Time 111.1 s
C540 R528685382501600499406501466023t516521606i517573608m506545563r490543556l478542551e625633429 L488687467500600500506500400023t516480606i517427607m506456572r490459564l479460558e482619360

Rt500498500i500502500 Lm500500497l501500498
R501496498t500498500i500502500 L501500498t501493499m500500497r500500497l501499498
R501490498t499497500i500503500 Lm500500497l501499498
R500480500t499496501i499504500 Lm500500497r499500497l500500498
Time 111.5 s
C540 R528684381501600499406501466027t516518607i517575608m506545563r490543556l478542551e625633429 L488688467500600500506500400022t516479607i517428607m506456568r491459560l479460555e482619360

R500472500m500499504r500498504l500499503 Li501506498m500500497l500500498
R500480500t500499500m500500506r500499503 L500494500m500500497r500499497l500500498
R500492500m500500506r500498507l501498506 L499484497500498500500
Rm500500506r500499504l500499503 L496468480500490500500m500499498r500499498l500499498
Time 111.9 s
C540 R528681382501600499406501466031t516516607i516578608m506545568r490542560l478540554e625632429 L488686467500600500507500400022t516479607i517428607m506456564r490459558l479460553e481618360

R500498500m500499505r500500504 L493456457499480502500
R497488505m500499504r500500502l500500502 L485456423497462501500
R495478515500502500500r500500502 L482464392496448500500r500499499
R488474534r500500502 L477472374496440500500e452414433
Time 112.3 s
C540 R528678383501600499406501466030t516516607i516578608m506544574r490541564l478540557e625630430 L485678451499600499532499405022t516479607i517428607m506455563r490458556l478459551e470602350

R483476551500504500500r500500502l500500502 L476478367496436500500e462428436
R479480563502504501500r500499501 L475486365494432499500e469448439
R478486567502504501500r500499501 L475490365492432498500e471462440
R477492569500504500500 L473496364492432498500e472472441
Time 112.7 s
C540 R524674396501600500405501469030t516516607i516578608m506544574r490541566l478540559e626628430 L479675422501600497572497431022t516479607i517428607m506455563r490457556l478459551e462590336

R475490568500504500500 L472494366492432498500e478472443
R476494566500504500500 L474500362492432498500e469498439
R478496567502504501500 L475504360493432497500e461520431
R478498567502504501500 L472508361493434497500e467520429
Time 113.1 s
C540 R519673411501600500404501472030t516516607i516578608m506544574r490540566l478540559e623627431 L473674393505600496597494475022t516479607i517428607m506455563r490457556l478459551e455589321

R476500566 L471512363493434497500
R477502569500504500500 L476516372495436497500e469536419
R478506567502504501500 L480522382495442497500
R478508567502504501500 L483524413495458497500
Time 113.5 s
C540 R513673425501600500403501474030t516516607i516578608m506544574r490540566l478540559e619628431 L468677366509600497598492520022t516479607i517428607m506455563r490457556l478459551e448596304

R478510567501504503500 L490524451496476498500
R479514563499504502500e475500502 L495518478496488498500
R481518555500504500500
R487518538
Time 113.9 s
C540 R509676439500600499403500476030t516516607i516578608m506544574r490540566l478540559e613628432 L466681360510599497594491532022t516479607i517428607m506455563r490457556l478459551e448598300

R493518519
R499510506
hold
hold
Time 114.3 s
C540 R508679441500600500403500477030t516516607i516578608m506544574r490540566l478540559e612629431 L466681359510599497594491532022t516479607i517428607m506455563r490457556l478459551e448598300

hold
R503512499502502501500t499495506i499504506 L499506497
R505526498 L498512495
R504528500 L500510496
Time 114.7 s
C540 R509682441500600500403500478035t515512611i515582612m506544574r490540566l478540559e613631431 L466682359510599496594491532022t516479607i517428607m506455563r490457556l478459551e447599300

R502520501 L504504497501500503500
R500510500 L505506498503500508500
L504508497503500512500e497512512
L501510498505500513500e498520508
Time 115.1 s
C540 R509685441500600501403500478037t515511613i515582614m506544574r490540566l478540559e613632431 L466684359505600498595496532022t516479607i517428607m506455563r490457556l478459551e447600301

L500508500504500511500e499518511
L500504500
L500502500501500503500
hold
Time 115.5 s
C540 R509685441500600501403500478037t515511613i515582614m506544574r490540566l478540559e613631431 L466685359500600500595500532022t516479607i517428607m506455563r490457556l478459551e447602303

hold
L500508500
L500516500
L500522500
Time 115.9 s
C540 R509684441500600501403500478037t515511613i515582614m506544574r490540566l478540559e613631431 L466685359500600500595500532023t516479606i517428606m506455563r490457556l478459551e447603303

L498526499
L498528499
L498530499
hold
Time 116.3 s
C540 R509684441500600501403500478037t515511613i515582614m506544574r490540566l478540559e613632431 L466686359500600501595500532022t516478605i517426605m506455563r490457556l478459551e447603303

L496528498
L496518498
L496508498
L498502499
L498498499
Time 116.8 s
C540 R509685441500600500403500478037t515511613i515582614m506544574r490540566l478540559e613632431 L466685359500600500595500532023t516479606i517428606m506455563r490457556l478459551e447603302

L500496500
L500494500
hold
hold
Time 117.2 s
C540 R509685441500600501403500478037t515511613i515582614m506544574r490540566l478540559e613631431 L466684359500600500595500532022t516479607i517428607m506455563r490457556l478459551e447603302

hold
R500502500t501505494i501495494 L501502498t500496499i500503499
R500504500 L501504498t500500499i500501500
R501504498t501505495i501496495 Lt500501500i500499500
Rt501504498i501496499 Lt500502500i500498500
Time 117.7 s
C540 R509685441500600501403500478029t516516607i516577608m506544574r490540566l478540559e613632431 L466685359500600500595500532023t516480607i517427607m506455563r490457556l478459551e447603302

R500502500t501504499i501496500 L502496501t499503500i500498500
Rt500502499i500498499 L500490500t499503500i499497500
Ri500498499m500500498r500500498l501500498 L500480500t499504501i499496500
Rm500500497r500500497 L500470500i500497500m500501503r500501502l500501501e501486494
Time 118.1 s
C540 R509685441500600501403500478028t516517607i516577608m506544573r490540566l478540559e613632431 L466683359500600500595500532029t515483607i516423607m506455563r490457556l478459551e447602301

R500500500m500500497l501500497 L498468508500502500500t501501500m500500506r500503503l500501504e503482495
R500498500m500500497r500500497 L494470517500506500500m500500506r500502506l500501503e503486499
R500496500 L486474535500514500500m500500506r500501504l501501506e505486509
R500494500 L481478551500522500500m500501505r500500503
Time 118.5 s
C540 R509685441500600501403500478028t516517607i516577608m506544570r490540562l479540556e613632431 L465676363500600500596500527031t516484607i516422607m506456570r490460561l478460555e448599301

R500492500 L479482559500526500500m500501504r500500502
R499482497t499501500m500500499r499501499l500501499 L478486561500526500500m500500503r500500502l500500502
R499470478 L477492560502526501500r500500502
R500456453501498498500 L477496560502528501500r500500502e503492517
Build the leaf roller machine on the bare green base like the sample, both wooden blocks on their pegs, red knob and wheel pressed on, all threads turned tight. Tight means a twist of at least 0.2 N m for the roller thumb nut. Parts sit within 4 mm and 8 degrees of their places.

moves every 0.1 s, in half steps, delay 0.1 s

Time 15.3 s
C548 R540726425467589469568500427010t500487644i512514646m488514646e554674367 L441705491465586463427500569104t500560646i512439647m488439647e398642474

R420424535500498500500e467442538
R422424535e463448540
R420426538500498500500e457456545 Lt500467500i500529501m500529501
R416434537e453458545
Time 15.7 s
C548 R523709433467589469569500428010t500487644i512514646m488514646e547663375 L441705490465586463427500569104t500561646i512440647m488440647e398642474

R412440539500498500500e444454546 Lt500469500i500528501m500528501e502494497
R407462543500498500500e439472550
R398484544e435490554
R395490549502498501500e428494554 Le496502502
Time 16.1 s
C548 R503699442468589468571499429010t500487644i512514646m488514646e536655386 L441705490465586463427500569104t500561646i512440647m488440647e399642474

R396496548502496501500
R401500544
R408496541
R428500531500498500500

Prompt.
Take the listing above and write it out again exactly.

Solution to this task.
Time 111.1 s
C540 R528685382501600499406501466023t516521606i517573608m506545563r490543556l478542551e625633429 L488687467500600500506500400023t516480606i517427607m506456572r490459564l479460558e482619360

Rt500498500i500502500 Lm500500497l501500498
R501496498t500498500i500502500 L501500498t501493499m500500497r500500497l501499498
R501490498t499497500i500503500 Lm500500497l501499498
R500480500t499496501i499504500 Lm500500497r499500497l500500498
Time 111.5 s
C540 R528684381501600499406501466027t516518607i517575608m506545563r490543556l478542551e625633429 L488688467500600500506500400022t516479607i517428607m506456568r491459560l479460555e482619360

R500472500m500499504r500498504l500499503 Li501506498m500500497l500500498
R500480500t500499500m500500506r500499503 L500494500m500500497r500499497l500500498
R500492500m500500506r500498507l501498506 L499484497500498500500
Rm500500506r500499504l500499503 L496468480500490500500m500499498r500499498l500499498
Time 111.9 s
C540 R528681382501600499406501466031t516516607i516578608m506545568r490542560l478540554e625632429 L488686467500600500507500400022t516479607i517428607m506456564r490459558l479460553e481618360

R500498500m500499505r500500504 L493456457499480502500
R497488505m500499504r500500502l500500502 L485456423497462501500
R495478515500502500500r500500502 L482464392496448500500r500499499
R488474534r500500502 L477472374496440500500e452414433
Time 112.3 s
C540 R528678383501600499406501466030t516516607i516578608m506544574r490541564l478540557e625630430 L485678451499600499532499405022t516479607i517428607m506455563r490458556l478459551e470602350

R483476551500504500500r500500502l500500502 L476478367496436500500e462428436
R479480563502504501500r500499501 L475486365494432499500e469448439
R478486567502504501500r500499501 L475490365492432498500e471462440
R477492569500504500500 L473496364492432498500e472472441
Time 112.7 s
C540 R524674396501600500405501469030t516516607i516578608m506544574r490541566l478540559e626628430 L479675422501600497572497431022t516479607i517428607m506455563r490457556l478459551e462590336

R475490568500504500500 L472494366492432498500e478472443
R476494566500504500500 L474500362492432498500e469498439
R478496567502504501500 L475504360493432497500e461520431
R478498567502504501500 L472508361493434497500e467520429
Time 113.1 s
C540 R519673411501600500404501472030t516516607i516578608m506544574r490540566l478540559e623627431 L473674393505600496597494475022t516479607i517428607m506455563r490457556l478459551e455589321

R476500566 L471512363493434497500
R477502569500504500500 L476516372495436497500e469536419
R478506567502504501500 L480522382495442497500
R478508567502504501500 L483524413495458497500
Time 113.5 s
C540 R513673425501600500403501474030t516516607i516578608m506544574r490540566l478540559e619628431 L468677366509600497598492520022t516479607i517428607m506455563r490457556l478459551e448596304

R478510567501504503500 L490524451496476498500
R479514563499504502500e475500502 L495518478496488498500
R481518555500504500500
R487518538
Time 113.9 s
C540 R509676439500600499403500476030t516516607i516578608m506544574r490540566l478540559e613628432 L466681360510599497594491532022t516479607i517428607m506455563r490457556l478459551e448598300

R493518519
R499510506
hold
hold
Time 114.3 s
C540 R508679441500600500403500477030t516516607i516578608m506544574r490540566l478540559e612629431 L466681359510599497594491532022t516479607i517428607m506455563r490457556l478459551e448598300

hold
R503512499502502501500t499495506i499504506 L499506497
R505526498 L498512495
R504528500 L500510496
Time 114.7 s
C540 R509682441500600500403500478035t515512611i515582612m506544574r490540566l478540559e613631431 L466682359510599496594491532022t516479607i517428607m506455563r490457556l478459551e447599300

R502520501 L504504497501500503500
R500510500 L505506498503500508500
L504508497503500512500e497512512
L501510498505500513500e498520508
Time 115.1 s
C540 R509685441500600501403500478037t515511613i515582614m506544574r490540566l478540559e613632431 L466684359505600498595496532022t516479607i517428607m506455563r490457556l478459551e447600301

L500508500504500511500e499518511
L500504500
L500502500501500503500
hold
Time 115.5 s
C540 R509685441500600501403500478037t515511613i515582614m506544574r490540566l478540559e613631431 L466685359500600500595500532022t516479607i517428607m506455563r490457556l478459551e447602303

hold
L500508500
L500516500
L500522500
Time 115.9 s
C540 R509684441500600501403500478037t515511613i515582614m506544574r490540566l478540559e613631431 L466685359500600500595500532023t516479606i517428606m506455563r490457556l478459551e447603303

L498526499
L498528499
L498530499
hold
Time 116.3 s
C540 R509684441500600501403500478037t515511613i515582614m506544574r490540566l478540559e613632431 L466686359500600501595500532022t516478605i517426605m506455563r490457556l478459551e447603303

L496528498
L496518498
L496508498
L498502499
L498498499
Time 116.8 s
C540 R509685441500600500403500478037t515511613i515582614m506544574r490540566l478540559e613632431 L466685359500600500595500532023t516479606i517428606m506455563r490457556l478459551e447603302

L500496500
L500494500
hold
hold
Time 117.2 s
C540 R509685441500600501403500478037t515511613i515582614m506544574r490540566l478540559e613631431 L466684359500600500595500532022t516479607i517428607m506455563r490457556l478459551e447603302

hold
R500502500t501505494i501495494 L501502498t500496499i500503499
R500504500 L501504498t500500499i500501500
R501504498t501505495i501496495 Lt500501500i500499500
Rt501504498i501496499 Lt500502500i500498500
Time 117.7 s
C540 R509685441500600501403500478029t516516607i516577608m506544574r490540566l478540559e613632431 L466685359500600500595500532023t516480607i517427607m506455563r490457556l478459551e447603302

R500502500t501504499i501496500 L502496501t499503500i500498500
Rt500502499i500498499 L500490500t499503500i499497500
Ri500498499m500500498r500500498l501500498 L500480500t499504501i499496500
Rm500500497r500500497 L500470500i500497500m500501503r500501502l500501501e501486494
Time 118.1 s
C540 R509685441500600501403500478028t516517607i516577608m506544573r490540566l478540559e613632431 L466683359500600500595500532029t515483607i516423607m506455563r490457556l478459551e447602301

R500500500m500500497l501500497 L498468508500502500500t501501500m500500506r500503503l500501504e503482495
R500498500m500500497r500500497 L494470517500506500500m500500506r500502506l500501503e503486499
R500496500 L486474535500514500500m500500506r500501504l501501506e505486509
R500494500 L481478551500522500500m500501505r500500503
Time 118.5 s
C540 R509685441500600501403500478028t516517607i516577608m506544570r490540562l479540556e613632431 L465676363500600500596500527031t516484607i516422607m506456570r490460561l478460555e448599301

R500492500 L479482559500526500500m500501504r500500502
R499482497t499501500m500500499r499501499l500501499 L478486561500526500500m500500503r500500502l500500502
R499470478 L477492560502526501500r500500502
R500456453501498498500 L477496560502528501500r500500502e503492517
Build the leaf roller machine on the bare green base like the sample, both wooden blocks on their pegs, red knob and wheel pressed on, all threads turned tight. Tight means a twist of at least 0.2 N m for the roller thumb nut. Parts sit within 4 mm and 8 degrees of their places.

moves every 0.1 s, in half steps, delay 0.1 s

Time 15.3 s
C548 R540726425467589469568500427010t500487644i512514646m488514646e554674367 L441705491465586463427500569104t500560646i512439647m488439647e398642474

R420424535500498500500e467442538
R422424535e463448540
R420426538500498500500e457456545 Lt500467500i500529501m500529501
R416434537e453458545
Time 15.7 s
C548 R523709433467589469569500428010t500487644i512514646m488514646e547663375 L441705490465586463427500569104t500561646i512440647m488440647e398642474

R412440539500498500500e444454546 Lt500469500i500528501m500528501e502494497
R407462543500498500500e439472550
R398484544e435490554
R395490549502498501500e428494554 Le496502502
Time 16.1 s
C548 R503699442468589468571499429010t500487644i512514646m488514646e536655386 L441705490465586463427500569104t500561646i512440647m488440647e399642474

R396496548502496501500
R401500544
R408496541
R428500531500498500500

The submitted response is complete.